Tom: ‘Nee, wij hebben altijd beseft dat we een mooi leven hadden en waren dankbaar om de kansen die we kregen. Ik ben blij met mijn vrouw en twee gezonde kinderen, het restaurant … Vroeger stond mijn gezondheid mee in dat rijtje, maar dat is helaas voorbij. Als ik mensen zie die onbezorgd en zonder ongemakken door het leven gaan, overvalt me soms een gevoel van jaloezie. Daar schaam ik me een beetje voor.’
In je stukjes benader je je ziekte opvallend open, met humor ook.
Tom: ‘Ja, we zijn vanaf het begin open geweest, zowel naar elkaar als naar familie en vrienden. We hebben de ziekte nooit een taboe laten worden. En die humor: dat is altijd een rode draad in mijn leven geweest. Dat is niet veranderd.’

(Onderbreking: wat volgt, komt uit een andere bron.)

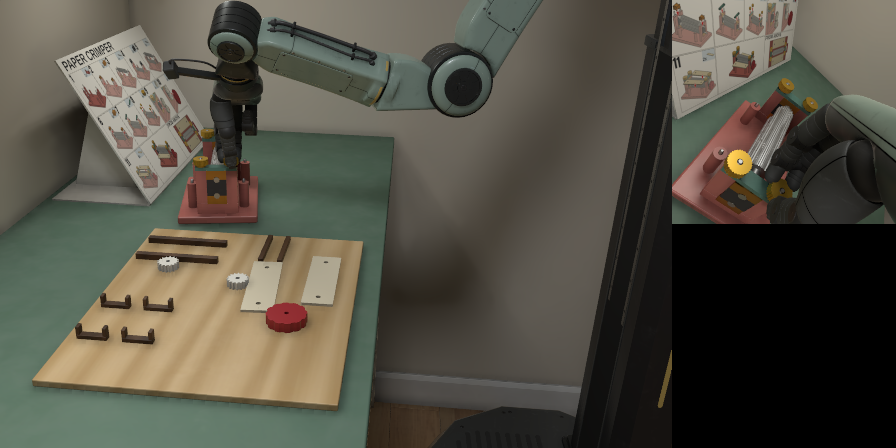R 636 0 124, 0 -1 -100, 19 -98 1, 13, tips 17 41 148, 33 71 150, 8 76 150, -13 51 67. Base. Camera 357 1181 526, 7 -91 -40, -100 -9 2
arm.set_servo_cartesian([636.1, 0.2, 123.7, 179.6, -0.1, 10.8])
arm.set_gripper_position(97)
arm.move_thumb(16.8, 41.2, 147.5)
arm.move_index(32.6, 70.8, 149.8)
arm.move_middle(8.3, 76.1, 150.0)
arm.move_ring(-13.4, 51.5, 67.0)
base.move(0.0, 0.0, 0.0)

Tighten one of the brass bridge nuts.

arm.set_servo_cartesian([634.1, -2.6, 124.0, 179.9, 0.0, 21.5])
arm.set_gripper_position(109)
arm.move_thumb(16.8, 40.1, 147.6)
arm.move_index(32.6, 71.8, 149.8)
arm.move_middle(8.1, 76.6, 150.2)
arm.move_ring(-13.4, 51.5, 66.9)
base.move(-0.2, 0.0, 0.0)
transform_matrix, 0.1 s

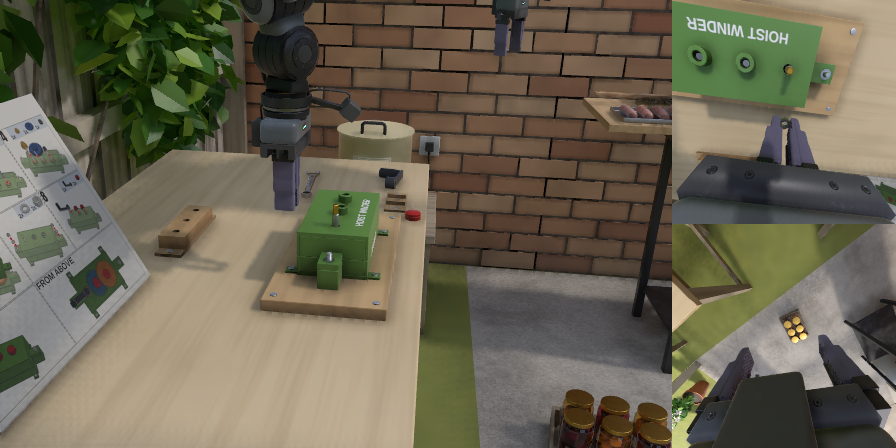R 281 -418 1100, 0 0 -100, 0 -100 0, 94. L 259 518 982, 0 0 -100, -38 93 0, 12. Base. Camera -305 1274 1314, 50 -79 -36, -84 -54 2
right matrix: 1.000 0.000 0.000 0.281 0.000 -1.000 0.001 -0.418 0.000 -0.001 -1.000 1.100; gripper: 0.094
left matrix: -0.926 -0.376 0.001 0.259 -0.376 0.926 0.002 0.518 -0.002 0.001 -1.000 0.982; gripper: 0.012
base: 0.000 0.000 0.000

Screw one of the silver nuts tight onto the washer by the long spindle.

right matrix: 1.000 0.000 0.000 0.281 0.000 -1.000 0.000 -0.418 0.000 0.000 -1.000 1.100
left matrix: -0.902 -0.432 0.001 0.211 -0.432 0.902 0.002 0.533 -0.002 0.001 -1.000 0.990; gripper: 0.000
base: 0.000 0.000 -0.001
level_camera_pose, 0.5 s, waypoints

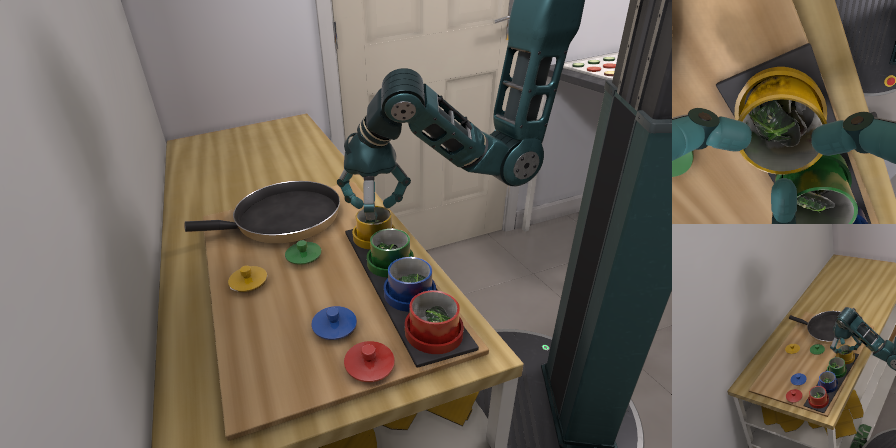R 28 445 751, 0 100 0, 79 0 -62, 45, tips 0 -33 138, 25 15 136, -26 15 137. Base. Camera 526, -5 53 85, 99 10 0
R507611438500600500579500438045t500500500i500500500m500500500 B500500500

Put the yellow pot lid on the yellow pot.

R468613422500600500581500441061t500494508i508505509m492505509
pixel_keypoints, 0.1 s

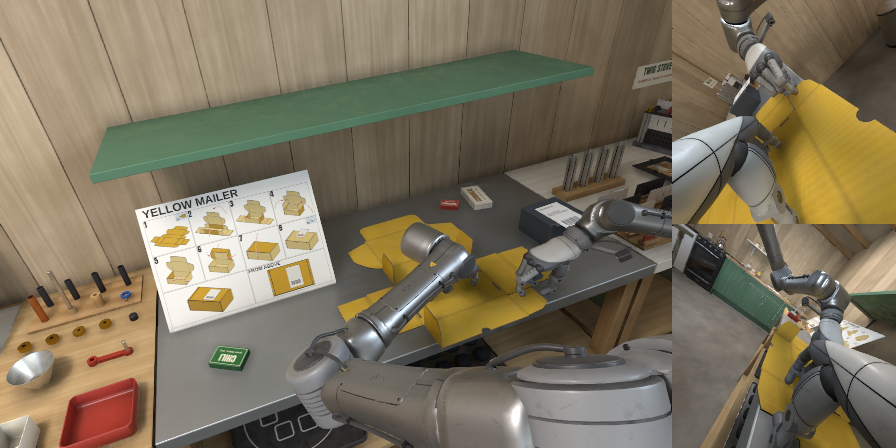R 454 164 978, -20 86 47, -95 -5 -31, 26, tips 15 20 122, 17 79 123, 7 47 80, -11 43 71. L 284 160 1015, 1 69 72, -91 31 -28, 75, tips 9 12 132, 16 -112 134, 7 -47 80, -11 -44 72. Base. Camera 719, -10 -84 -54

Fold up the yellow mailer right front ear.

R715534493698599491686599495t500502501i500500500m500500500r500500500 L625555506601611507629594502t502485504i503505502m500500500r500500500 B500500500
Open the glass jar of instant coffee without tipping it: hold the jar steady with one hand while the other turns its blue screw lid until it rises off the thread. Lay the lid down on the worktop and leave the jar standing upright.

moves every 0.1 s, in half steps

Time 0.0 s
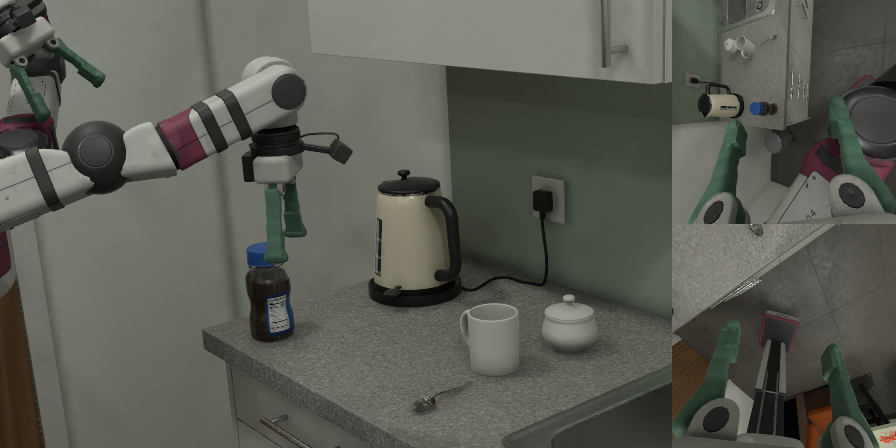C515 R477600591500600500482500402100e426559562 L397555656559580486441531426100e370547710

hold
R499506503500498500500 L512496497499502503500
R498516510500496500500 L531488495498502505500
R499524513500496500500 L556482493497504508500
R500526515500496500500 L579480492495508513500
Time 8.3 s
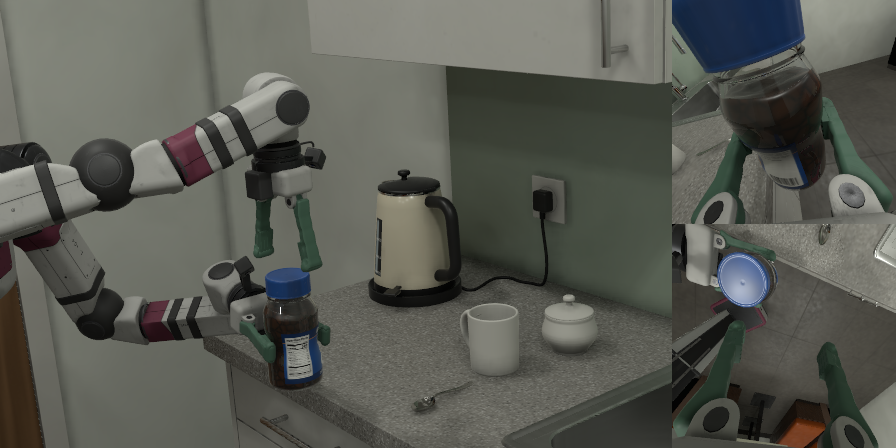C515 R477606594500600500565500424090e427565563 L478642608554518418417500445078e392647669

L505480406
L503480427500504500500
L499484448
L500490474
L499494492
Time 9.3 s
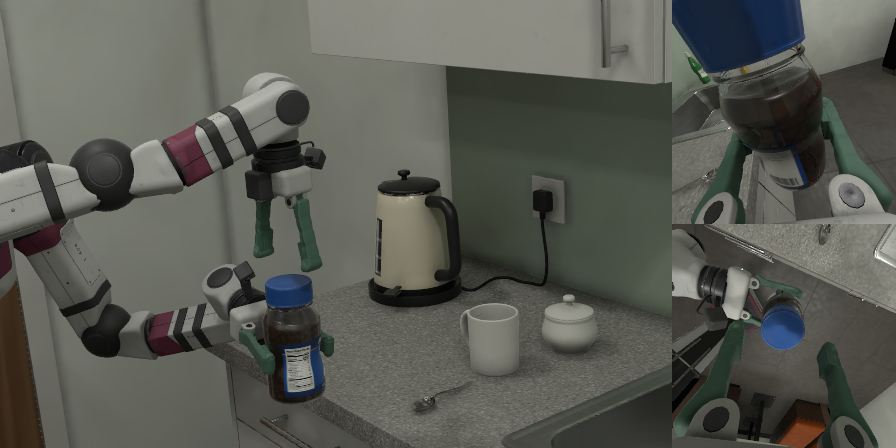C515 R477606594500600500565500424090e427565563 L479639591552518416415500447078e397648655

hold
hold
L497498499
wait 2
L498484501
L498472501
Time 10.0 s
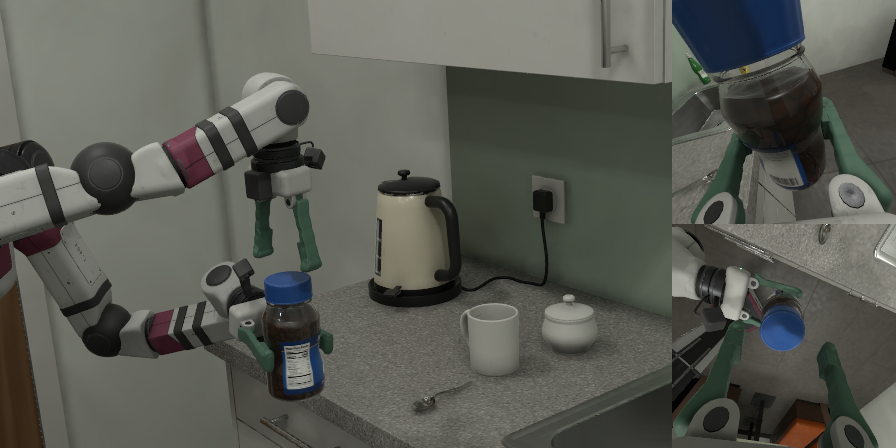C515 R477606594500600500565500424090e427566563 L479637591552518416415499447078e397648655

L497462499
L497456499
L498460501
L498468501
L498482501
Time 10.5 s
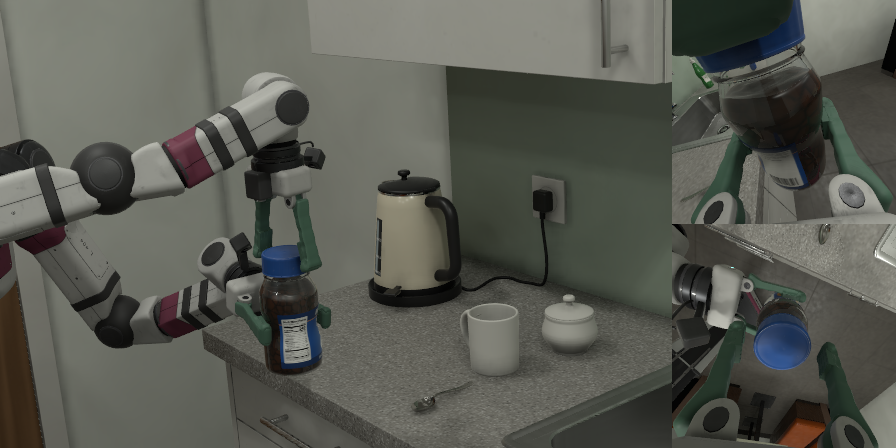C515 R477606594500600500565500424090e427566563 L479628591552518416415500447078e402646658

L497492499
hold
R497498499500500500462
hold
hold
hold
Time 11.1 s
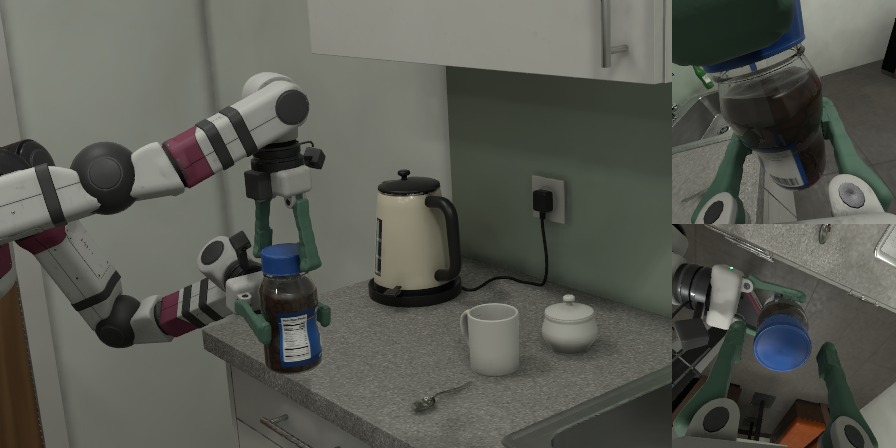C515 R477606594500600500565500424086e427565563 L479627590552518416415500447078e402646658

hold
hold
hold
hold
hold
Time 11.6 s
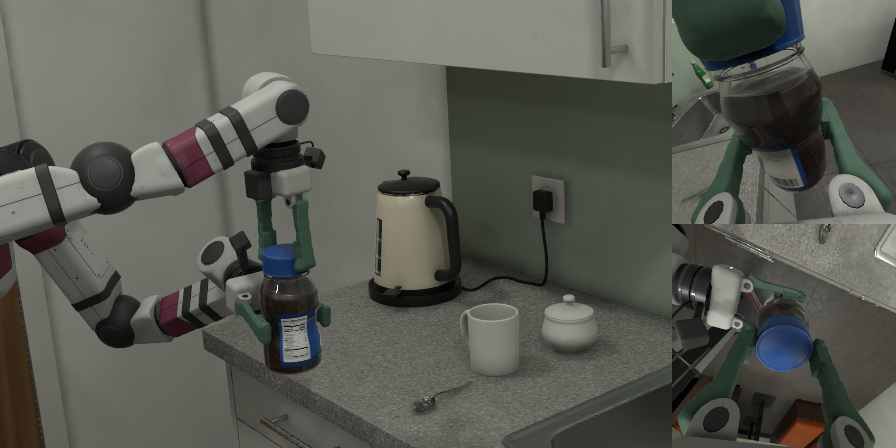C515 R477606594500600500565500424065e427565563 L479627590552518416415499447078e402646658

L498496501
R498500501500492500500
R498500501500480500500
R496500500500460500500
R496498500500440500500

Alison: ‘Als Tom enkele dagen na zijn chemo weer mopjes begint te maken, weet ik dat hij zich weer stilaan beter voelt. Ik ben heel dankbaar dat hij op die manier met zijn ziekte omgaat. Daardoor kan ik het ook aan. Mocht hij pessimistisch zijn en er niet over kunnen praten, dan zou het voor mij veel moeilijker zijn om voor hem een steun te zijn.’